The one thing about "competitive Pokemon", and what we understand it to be, is that it's something created between people and the community.
While you could create trainers that introduce competitive concepts, whether that's simple strategies like Trick Room or weather, or team composition 101, that is only a basic emulation. You can't readily replicate competitive play with AI and preconstructed teams, because you run into the matter of human intelligence, prediction, variability in teams and attempts to topple competitive trends, and so on and so forth. It just won't work.
Now, that's not to say that the game wouldn't benefit to have some sort of basic introduction to competitive concepts, like with the examples I used.
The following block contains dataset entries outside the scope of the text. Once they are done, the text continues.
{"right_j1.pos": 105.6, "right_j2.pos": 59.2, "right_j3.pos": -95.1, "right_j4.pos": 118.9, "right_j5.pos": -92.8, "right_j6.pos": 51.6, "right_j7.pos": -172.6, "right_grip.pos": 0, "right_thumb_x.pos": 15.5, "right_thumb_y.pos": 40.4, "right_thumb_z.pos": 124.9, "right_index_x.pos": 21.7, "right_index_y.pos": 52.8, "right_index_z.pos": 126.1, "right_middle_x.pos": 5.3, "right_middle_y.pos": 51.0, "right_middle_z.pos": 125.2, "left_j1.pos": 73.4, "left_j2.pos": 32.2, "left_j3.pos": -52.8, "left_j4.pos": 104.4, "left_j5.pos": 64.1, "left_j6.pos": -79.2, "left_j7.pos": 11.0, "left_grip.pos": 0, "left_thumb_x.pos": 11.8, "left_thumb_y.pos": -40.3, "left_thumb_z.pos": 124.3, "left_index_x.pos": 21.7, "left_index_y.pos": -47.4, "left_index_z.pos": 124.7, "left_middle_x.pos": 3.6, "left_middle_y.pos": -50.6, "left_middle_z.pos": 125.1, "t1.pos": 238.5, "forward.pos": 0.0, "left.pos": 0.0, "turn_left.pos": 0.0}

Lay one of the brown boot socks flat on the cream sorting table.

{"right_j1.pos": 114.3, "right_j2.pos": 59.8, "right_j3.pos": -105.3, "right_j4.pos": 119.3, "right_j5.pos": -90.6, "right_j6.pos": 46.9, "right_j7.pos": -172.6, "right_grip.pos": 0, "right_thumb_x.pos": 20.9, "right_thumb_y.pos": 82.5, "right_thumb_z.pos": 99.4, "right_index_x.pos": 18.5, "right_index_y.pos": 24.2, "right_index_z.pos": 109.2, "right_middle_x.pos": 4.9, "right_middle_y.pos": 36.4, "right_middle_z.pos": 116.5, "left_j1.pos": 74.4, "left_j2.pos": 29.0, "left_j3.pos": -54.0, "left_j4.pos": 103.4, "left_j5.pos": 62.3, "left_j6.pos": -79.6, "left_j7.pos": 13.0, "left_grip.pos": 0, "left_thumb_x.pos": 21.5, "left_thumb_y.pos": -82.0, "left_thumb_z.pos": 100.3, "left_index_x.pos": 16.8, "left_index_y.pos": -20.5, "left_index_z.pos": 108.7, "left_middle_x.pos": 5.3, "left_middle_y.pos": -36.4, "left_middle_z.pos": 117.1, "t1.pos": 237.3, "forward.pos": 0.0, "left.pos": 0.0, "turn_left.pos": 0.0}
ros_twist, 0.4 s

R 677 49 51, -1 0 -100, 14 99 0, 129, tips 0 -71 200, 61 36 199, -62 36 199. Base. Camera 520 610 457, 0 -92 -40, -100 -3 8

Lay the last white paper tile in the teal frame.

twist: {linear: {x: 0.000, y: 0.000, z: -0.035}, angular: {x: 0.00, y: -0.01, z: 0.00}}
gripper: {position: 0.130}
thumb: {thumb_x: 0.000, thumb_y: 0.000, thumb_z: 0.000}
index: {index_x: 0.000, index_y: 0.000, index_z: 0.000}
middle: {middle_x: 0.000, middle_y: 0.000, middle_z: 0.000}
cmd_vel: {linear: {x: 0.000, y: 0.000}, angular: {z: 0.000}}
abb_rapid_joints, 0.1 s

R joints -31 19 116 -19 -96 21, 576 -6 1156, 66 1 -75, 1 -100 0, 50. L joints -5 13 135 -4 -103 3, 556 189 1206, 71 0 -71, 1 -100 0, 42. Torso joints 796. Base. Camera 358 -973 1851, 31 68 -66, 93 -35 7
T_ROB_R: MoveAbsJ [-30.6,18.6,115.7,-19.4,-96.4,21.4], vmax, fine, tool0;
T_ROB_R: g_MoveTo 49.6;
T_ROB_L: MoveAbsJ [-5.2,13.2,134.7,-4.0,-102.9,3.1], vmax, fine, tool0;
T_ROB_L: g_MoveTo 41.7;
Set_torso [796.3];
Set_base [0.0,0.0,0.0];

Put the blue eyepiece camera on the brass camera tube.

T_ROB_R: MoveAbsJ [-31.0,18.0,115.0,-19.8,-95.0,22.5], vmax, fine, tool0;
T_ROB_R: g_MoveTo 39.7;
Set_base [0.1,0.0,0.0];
It could be really useful to create some in-game "crash courses" for significant things such as EVs + IVs + natures and their influence on stats, the ins and outs of breeding a good Pokemon, and the principles of putting a Pokemon together (e.g. coordinating moveset, stats and item). That could help introduce curious people to the hellscape that is competitive, without them having to go look up how EVs and IVs work, how breeding works on here, and so on and so forth.
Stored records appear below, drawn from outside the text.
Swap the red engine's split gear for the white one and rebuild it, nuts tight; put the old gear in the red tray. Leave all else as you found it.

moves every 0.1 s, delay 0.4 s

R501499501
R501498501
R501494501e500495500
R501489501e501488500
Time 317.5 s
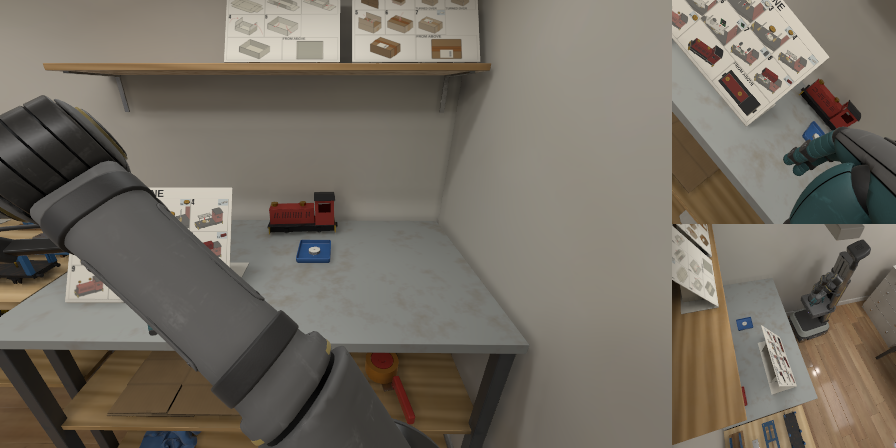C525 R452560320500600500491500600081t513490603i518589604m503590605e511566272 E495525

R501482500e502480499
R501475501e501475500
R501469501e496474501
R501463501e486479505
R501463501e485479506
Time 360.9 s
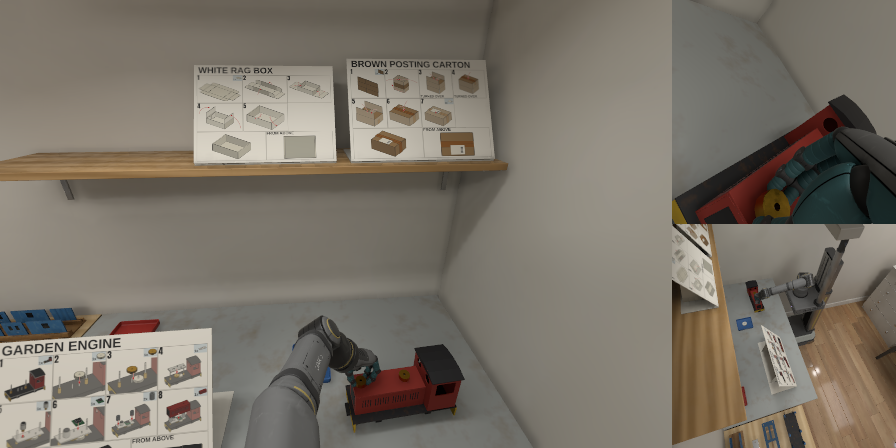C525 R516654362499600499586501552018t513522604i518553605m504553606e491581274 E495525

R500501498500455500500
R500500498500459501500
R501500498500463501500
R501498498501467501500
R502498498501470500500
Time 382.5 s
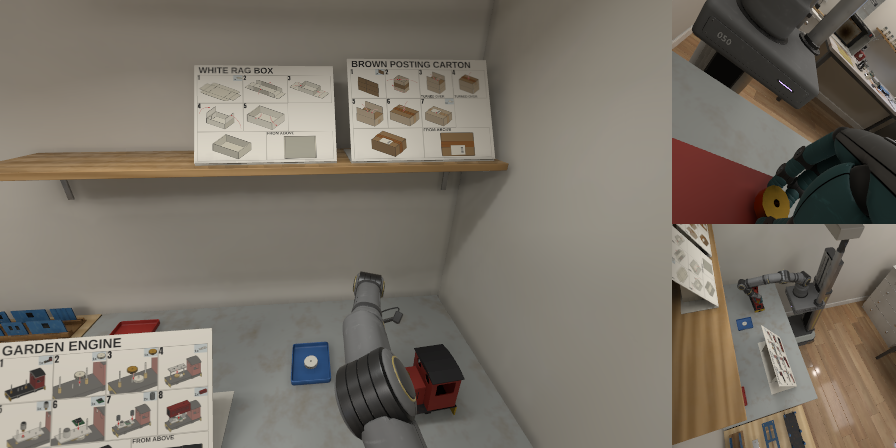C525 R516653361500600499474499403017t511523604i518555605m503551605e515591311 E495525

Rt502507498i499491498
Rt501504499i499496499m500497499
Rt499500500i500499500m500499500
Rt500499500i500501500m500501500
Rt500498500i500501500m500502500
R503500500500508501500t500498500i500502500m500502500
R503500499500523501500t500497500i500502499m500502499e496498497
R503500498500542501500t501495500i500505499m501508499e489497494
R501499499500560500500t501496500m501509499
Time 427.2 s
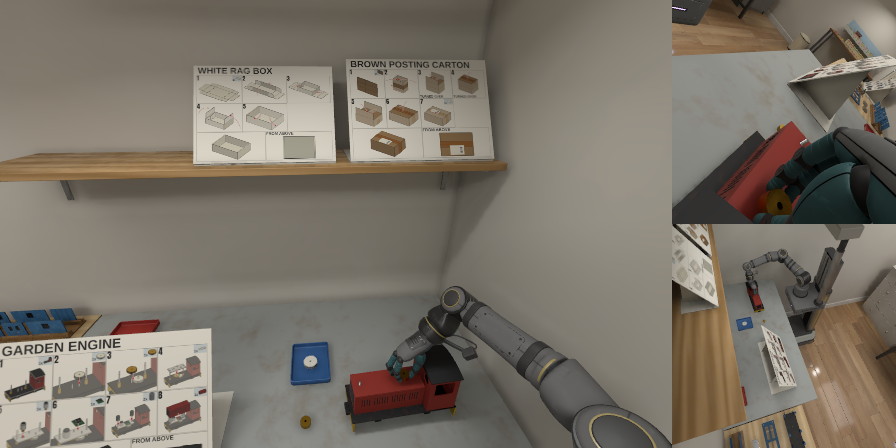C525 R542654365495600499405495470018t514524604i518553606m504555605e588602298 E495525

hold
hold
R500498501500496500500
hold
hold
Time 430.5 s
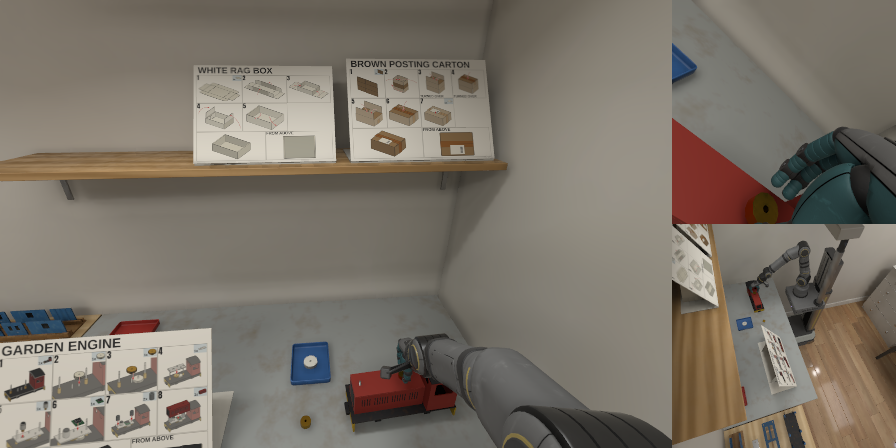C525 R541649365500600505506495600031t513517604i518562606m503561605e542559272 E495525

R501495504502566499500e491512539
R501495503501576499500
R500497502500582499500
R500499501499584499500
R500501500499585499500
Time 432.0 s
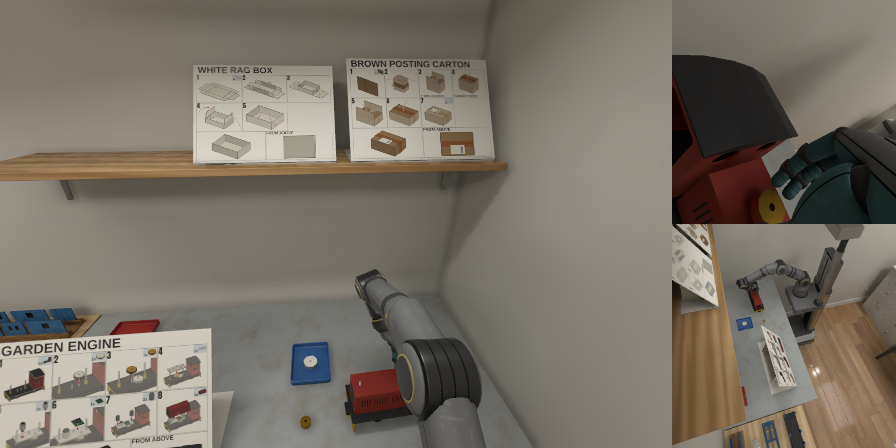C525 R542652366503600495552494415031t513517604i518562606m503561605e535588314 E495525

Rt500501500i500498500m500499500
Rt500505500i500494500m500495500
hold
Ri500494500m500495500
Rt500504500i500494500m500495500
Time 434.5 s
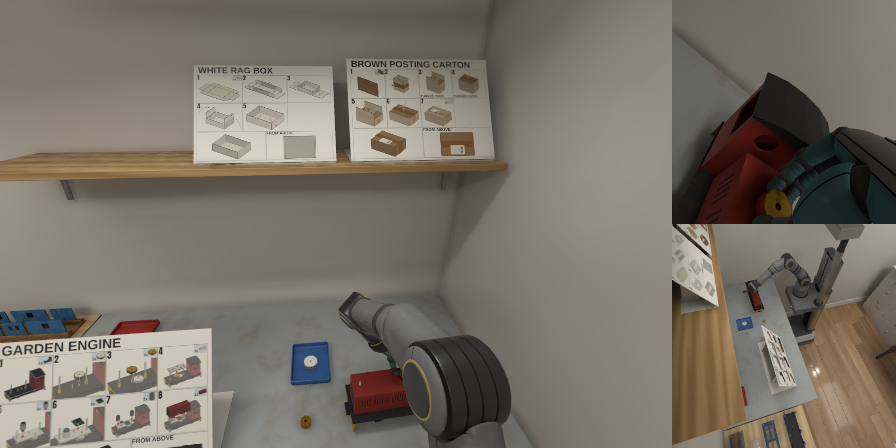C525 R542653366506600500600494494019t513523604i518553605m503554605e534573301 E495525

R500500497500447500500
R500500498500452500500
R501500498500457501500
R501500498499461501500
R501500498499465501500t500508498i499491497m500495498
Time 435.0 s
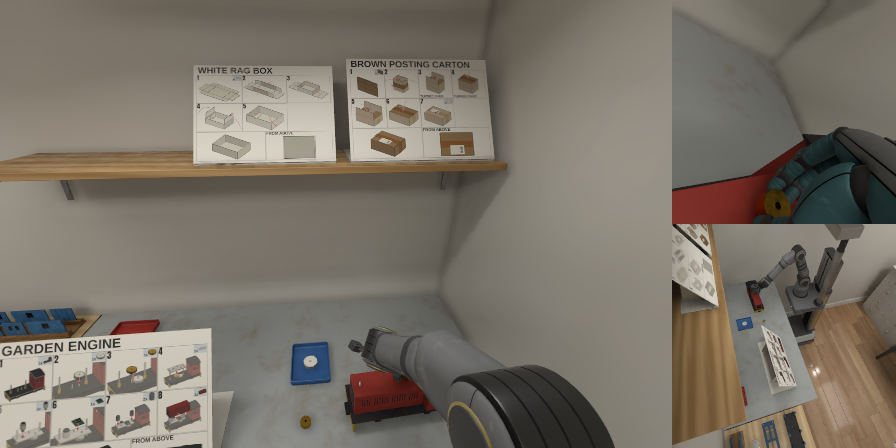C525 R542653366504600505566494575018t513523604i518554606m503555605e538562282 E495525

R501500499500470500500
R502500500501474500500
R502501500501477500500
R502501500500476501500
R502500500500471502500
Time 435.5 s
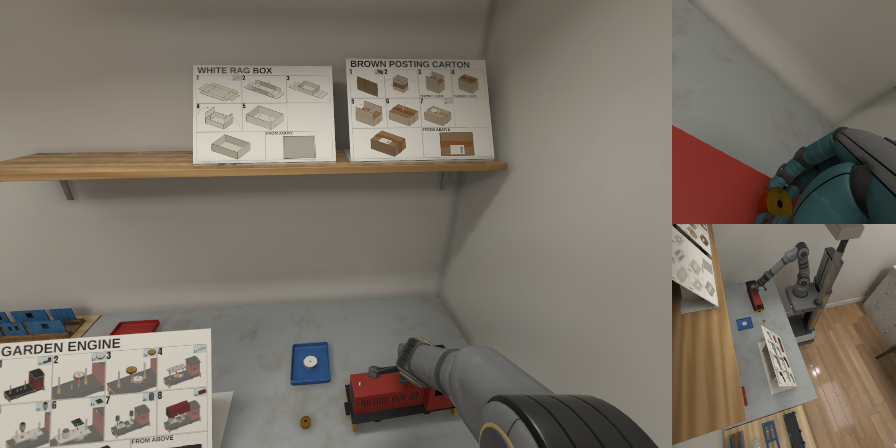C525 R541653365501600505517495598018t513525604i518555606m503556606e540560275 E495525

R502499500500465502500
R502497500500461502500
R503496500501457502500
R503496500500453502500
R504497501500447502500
It was already said that PVP is the PokeMMO endgame, and ultimately that's how every (mainstream) Pokemon game tends to go: you clear the story mode, finish your Pokedex, and... then what? If you want to keep getting a fulfilling experience, you start deviating towards breeding, RNG manipulation, PVP, shiny hunting, all of those little things that play to our perfectionist and competitive impulses.
There's going to have to be content that supports that endgame here, because that's where it'll end up for everyone eventually.
Besides, it seems incredibly unfair for there to be no in-game "crash courses" for this content, when that content has already been implemented by means of the Elite 4 existing in PVE. A well-constructed competitive team will always be able to crush a casual team: so why set players up for frustration if they don't know the fine details?
Actually, this is a fair point too. As much as I love difficulty that requires creative play-arounds, there's a line to be drawn between "creative solutions are needed" and "just plain unfair". The occasional hold item and obscure, weird or rare Pokemon make the player have to think outside the box, which is perfectly healthy. But you want to keep in mind the resources that the player is given vs. the resources used by, and applied to enemy trainers.. and find a fine balance between them.
tl;dr Competitive as we know it is a social construct, so it's hard to emulate in the solo experience; however, having ways to introduce competitive concepts and how to build good Pokemon + teams wouldn't hurt whatsoever, because "competitive" is almost always going to be the endgame for players on here.